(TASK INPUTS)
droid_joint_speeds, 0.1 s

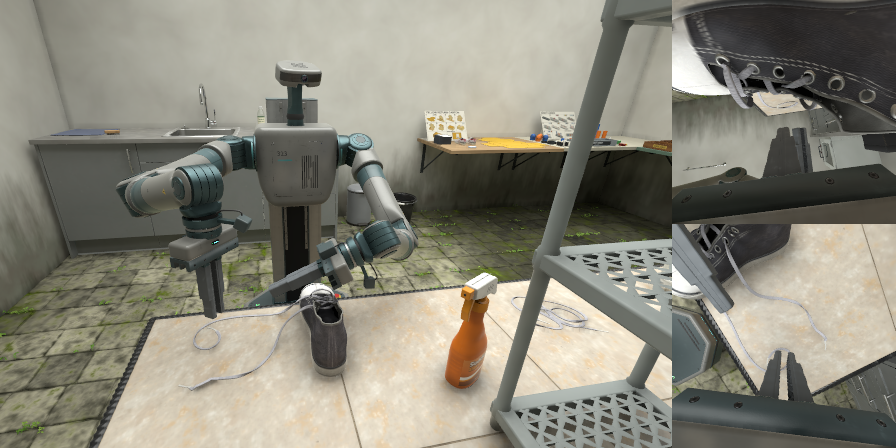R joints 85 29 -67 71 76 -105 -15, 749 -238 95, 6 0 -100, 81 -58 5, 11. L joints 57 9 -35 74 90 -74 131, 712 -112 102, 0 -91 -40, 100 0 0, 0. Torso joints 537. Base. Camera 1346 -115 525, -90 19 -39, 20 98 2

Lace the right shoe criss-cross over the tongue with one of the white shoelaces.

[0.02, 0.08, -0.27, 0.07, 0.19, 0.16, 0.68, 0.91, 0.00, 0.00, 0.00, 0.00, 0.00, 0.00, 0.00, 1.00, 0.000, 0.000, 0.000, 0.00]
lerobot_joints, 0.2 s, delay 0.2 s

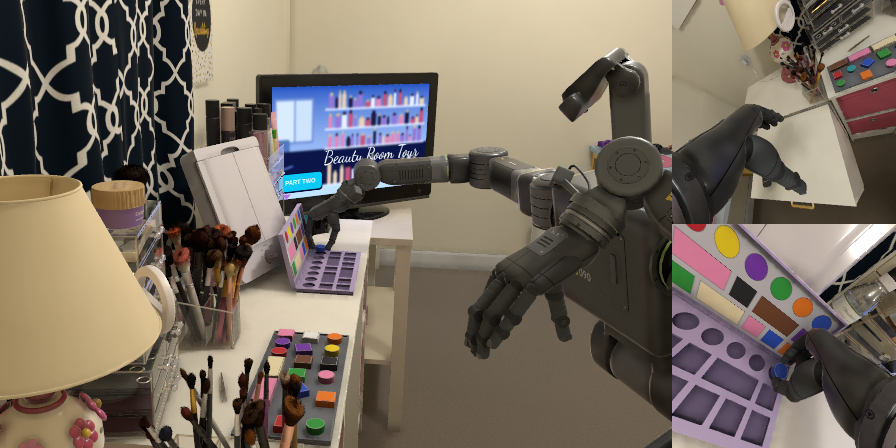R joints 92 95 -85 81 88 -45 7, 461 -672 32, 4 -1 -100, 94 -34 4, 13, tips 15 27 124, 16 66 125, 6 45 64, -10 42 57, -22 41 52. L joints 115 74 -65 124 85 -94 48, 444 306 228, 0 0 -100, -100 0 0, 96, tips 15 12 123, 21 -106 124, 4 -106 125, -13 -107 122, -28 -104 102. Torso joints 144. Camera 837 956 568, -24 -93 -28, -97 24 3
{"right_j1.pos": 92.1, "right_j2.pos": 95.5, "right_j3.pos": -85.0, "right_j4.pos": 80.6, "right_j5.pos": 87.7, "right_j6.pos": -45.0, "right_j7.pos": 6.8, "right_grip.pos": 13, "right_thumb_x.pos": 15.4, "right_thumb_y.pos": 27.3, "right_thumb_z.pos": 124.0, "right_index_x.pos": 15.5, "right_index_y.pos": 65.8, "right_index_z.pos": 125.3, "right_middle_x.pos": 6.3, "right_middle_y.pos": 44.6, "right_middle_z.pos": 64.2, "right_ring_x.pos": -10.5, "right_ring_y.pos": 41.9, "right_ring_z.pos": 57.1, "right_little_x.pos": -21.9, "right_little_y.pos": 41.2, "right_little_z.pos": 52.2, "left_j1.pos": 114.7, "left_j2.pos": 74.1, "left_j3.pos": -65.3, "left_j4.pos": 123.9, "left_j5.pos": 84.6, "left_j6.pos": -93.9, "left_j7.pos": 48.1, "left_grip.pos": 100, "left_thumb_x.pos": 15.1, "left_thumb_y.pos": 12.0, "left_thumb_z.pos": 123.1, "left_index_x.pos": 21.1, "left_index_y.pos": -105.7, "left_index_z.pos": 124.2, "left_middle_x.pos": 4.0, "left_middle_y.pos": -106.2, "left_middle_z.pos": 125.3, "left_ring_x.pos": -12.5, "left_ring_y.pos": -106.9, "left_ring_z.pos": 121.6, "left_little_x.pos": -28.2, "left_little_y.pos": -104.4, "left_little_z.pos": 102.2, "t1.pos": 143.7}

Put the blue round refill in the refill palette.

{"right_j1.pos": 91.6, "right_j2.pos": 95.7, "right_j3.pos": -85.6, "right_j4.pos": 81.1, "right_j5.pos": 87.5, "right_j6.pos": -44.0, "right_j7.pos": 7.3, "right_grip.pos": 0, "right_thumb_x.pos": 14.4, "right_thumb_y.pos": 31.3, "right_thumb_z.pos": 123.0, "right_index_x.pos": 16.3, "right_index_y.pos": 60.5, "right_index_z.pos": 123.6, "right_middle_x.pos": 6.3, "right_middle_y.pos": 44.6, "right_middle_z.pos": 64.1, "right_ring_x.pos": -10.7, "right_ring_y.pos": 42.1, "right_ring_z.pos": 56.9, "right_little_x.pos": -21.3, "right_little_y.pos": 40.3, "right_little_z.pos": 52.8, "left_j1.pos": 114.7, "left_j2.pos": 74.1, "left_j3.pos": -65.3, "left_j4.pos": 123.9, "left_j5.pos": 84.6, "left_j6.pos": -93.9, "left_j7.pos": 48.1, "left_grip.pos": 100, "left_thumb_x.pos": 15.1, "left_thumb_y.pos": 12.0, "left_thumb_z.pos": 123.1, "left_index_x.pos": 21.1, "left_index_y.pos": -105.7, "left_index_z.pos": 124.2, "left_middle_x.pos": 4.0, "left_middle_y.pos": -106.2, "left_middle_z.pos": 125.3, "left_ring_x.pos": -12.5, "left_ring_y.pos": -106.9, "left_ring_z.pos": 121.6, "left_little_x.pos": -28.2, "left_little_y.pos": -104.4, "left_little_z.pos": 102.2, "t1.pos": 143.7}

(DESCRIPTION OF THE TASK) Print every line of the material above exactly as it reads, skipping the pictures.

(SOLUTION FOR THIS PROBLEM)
droid_joint_speeds, 0.1 s

R joints 85 29 -67 71 76 -105 -15, 749 -238 95, 6 0 -100, 81 -58 5, 11. L joints 57 9 -35 74 90 -74 131, 712 -112 102, 0 -91 -40, 100 0 0, 0. Torso joints 537. Base. Camera 1346 -115 525, -90 19 -39, 20 98 2

Lace the right shoe criss-cross over the tongue with one of the white shoelaces.

[0.02, 0.08, -0.27, 0.07, 0.19, 0.16, 0.68, 0.91, 0.00, 0.00, 0.00, 0.00, 0.00, 0.00, 0.00, 1.00, 0.000, 0.000, 0.000, 0.00]
lerobot_joints, 0.2 s, delay 0.2 s

R joints 92 95 -85 81 88 -45 7, 461 -672 32, 4 -1 -100, 94 -34 4, 13, tips 15 27 124, 16 66 125, 6 45 64, -10 42 57, -22 41 52. L joints 115 74 -65 124 85 -94 48, 444 306 228, 0 0 -100, -100 0 0, 96, tips 15 12 123, 21 -106 124, 4 -106 125, -13 -107 122, -28 -104 102. Torso joints 144. Camera 837 956 568, -24 -93 -28, -97 24 3
{"right_j1.pos": 92.1, "right_j2.pos": 95.5, "right_j3.pos": -85.0, "right_j4.pos": 80.6, "right_j5.pos": 87.7, "right_j6.pos": -45.0, "right_j7.pos": 6.8, "right_grip.pos": 13, "right_thumb_x.pos": 15.4, "right_thumb_y.pos": 27.3, "right_thumb_z.pos": 124.0, "right_index_x.pos": 15.5, "right_index_y.pos": 65.8, "right_index_z.pos": 125.3, "right_middle_x.pos": 6.3, "right_middle_y.pos": 44.6, "right_middle_z.pos": 64.2, "right_ring_x.pos": -10.5, "right_ring_y.pos": 41.9, "right_ring_z.pos": 57.1, "right_little_x.pos": -21.9, "right_little_y.pos": 41.2, "right_little_z.pos": 52.2, "left_j1.pos": 114.7, "left_j2.pos": 74.1, "left_j3.pos": -65.3, "left_j4.pos": 123.9, "left_j5.pos": 84.6, "left_j6.pos": -93.9, "left_j7.pos": 48.1, "left_grip.pos": 100, "left_thumb_x.pos": 15.1, "left_thumb_y.pos": 12.0, "left_thumb_z.pos": 123.1, "left_index_x.pos": 21.1, "left_index_y.pos": -105.7, "left_index_z.pos": 124.2, "left_middle_x.pos": 4.0, "left_middle_y.pos": -106.2, "left_middle_z.pos": 125.3, "left_ring_x.pos": -12.5, "left_ring_y.pos": -106.9, "left_ring_z.pos": 121.6, "left_little_x.pos": -28.2, "left_little_y.pos": -104.4, "left_little_z.pos": 102.2, "t1.pos": 143.7}

Put the blue round refill in the refill palette.

{"right_j1.pos": 91.6, "right_j2.pos": 95.7, "right_j3.pos": -85.6, "right_j4.pos": 81.1, "right_j5.pos": 87.5, "right_j6.pos": -44.0, "right_j7.pos": 7.3, "right_grip.pos": 0, "right_thumb_x.pos": 14.4, "right_thumb_y.pos": 31.3, "right_thumb_z.pos": 123.0, "right_index_x.pos": 16.3, "right_index_y.pos": 60.5, "right_index_z.pos": 123.6, "right_middle_x.pos": 6.3, "right_middle_y.pos": 44.6, "right_middle_z.pos": 64.1, "right_ring_x.pos": -10.7, "right_ring_y.pos": 42.1, "right_ring_z.pos": 56.9, "right_little_x.pos": -21.3, "right_little_y.pos": 40.3, "right_little_z.pos": 52.8, "left_j1.pos": 114.7, "left_j2.pos": 74.1, "left_j3.pos": -65.3, "left_j4.pos": 123.9, "left_j5.pos": 84.6, "left_j6.pos": -93.9, "left_j7.pos": 48.1, "left_grip.pos": 100, "left_thumb_x.pos": 15.1, "left_thumb_y.pos": 12.0, "left_thumb_z.pos": 123.1, "left_index_x.pos": 21.1, "left_index_y.pos": -105.7, "left_index_z.pos": 124.2, "left_middle_x.pos": 4.0, "left_middle_y.pos": -106.2, "left_middle_z.pos": 125.3, "left_ring_x.pos": -12.5, "left_ring_y.pos": -106.9, "left_ring_z.pos": 121.6, "left_little_x.pos": -28.2, "left_little_y.pos": -104.4, "left_little_z.pos": 102.2, "t1.pos": 143.7}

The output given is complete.